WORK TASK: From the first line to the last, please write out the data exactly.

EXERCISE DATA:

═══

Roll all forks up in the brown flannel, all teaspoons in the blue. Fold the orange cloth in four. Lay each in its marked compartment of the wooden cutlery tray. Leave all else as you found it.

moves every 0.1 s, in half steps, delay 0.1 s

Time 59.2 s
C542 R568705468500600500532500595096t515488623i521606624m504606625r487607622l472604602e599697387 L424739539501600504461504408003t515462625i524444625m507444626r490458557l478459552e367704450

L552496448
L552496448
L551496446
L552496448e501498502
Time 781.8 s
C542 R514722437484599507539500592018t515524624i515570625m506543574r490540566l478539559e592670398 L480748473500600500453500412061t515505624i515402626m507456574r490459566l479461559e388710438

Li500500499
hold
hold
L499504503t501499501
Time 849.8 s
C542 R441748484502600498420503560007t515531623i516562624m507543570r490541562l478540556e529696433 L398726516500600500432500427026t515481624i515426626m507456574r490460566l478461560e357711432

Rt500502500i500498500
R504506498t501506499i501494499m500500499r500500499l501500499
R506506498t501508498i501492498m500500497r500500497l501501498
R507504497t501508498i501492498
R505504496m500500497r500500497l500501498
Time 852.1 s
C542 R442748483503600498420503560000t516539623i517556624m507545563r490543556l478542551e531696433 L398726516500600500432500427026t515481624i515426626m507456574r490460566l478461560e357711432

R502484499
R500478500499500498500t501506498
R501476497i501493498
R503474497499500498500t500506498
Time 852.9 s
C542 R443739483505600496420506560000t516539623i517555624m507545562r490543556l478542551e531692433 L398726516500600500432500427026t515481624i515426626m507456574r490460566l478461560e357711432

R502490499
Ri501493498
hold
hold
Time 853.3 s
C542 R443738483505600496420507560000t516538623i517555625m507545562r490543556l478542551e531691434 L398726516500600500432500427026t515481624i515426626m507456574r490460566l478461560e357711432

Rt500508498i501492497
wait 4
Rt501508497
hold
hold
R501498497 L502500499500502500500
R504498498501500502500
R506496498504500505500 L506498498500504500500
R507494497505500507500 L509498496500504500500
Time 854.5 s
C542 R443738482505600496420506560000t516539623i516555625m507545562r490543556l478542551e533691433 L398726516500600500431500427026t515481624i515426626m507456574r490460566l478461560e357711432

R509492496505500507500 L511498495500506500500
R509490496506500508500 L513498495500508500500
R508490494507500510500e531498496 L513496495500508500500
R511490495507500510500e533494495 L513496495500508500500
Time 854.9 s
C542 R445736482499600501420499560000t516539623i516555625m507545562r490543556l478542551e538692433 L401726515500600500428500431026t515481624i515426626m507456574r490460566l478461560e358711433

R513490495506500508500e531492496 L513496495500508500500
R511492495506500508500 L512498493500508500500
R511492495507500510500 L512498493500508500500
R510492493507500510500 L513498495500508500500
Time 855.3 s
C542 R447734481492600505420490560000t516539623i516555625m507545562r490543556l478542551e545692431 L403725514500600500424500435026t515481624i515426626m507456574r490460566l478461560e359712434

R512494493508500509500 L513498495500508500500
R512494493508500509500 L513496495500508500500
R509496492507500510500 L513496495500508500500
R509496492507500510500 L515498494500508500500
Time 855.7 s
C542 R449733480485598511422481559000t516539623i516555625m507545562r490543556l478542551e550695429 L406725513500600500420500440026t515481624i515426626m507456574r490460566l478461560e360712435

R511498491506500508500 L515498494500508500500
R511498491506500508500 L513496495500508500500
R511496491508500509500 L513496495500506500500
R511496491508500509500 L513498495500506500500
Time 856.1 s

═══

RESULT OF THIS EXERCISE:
Roll all forks up in the brown flannel, all teaspoons in the blue. Fold the orange cloth in four. Lay each in its marked compartment of the wooden cutlery tray. Leave all else as you found it.

moves every 0.1 s, in half steps, delay 0.1 s

Time 59.2 s
C542 R568705468500600500532500595096t515488623i521606624m504606625r487607622l472604602e599697387 L424739539501600504461504408003t515462625i524444625m507444626r490458557l478459552e367704450

L552496448
L552496448
L551496446
L552496448e501498502
Time 781.8 s
C542 R514722437484599507539500592018t515524624i515570625m506543574r490540566l478539559e592670398 L480748473500600500453500412061t515505624i515402626m507456574r490459566l479461559e388710438

Li500500499
hold
hold
L499504503t501499501
Time 849.8 s
C542 R441748484502600498420503560007t515531623i516562624m507543570r490541562l478540556e529696433 L398726516500600500432500427026t515481624i515426626m507456574r490460566l478461560e357711432

Rt500502500i500498500
R504506498t501506499i501494499m500500499r500500499l501500499
R506506498t501508498i501492498m500500497r500500497l501501498
R507504497t501508498i501492498
R505504496m500500497r500500497l500501498
Time 852.1 s
C542 R442748483503600498420503560000t516539623i517556624m507545563r490543556l478542551e531696433 L398726516500600500432500427026t515481624i515426626m507456574r490460566l478461560e357711432

R502484499
R500478500499500498500t501506498
R501476497i501493498
R503474497499500498500t500506498
Time 852.9 s
C542 R443739483505600496420506560000t516539623i517555624m507545562r490543556l478542551e531692433 L398726516500600500432500427026t515481624i515426626m507456574r490460566l478461560e357711432

R502490499
Ri501493498
hold
hold
Time 853.3 s
C542 R443738483505600496420507560000t516538623i517555625m507545562r490543556l478542551e531691434 L398726516500600500432500427026t515481624i515426626m507456574r490460566l478461560e357711432

Rt500508498i501492497
wait 4
Rt501508497
hold
hold
R501498497 L502500499500502500500
R504498498501500502500
R506496498504500505500 L506498498500504500500
R507494497505500507500 L509498496500504500500
Time 854.5 s
C542 R443738482505600496420506560000t516539623i516555625m507545562r490543556l478542551e533691433 L398726516500600500431500427026t515481624i515426626m507456574r490460566l478461560e357711432

R509492496505500507500 L511498495500506500500
R509490496506500508500 L513498495500508500500
R508490494507500510500e531498496 L513496495500508500500
R511490495507500510500e533494495 L513496495500508500500
Time 854.9 s
C542 R445736482499600501420499560000t516539623i516555625m507545562r490543556l478542551e538692433 L401726515500600500428500431026t515481624i515426626m507456574r490460566l478461560e358711433

R513490495506500508500e531492496 L513496495500508500500
R511492495506500508500 L512498493500508500500
R511492495507500510500 L512498493500508500500
R510492493507500510500 L513498495500508500500
Time 855.3 s
C542 R447734481492600505420490560000t516539623i516555625m507545562r490543556l478542551e545692431 L403725514500600500424500435026t515481624i515426626m507456574r490460566l478461560e359712434

R512494493508500509500 L513498495500508500500
R512494493508500509500 L513496495500508500500
R509496492507500510500 L513496495500508500500
R509496492507500510500 L515498494500508500500
Time 855.7 s
C542 R449733480485598511422481559000t516539623i516555625m507545562r490543556l478542551e550695429 L406725513500600500420500440026t515481624i515426626m507456574r490460566l478461560e360712435

R511498491506500508500 L515498494500508500500
R511498491506500508500 L513496495500508500500
R511496491508500509500 L513496495500506500500
R511496491508500509500 L513498495500506500500
Time 856.1 s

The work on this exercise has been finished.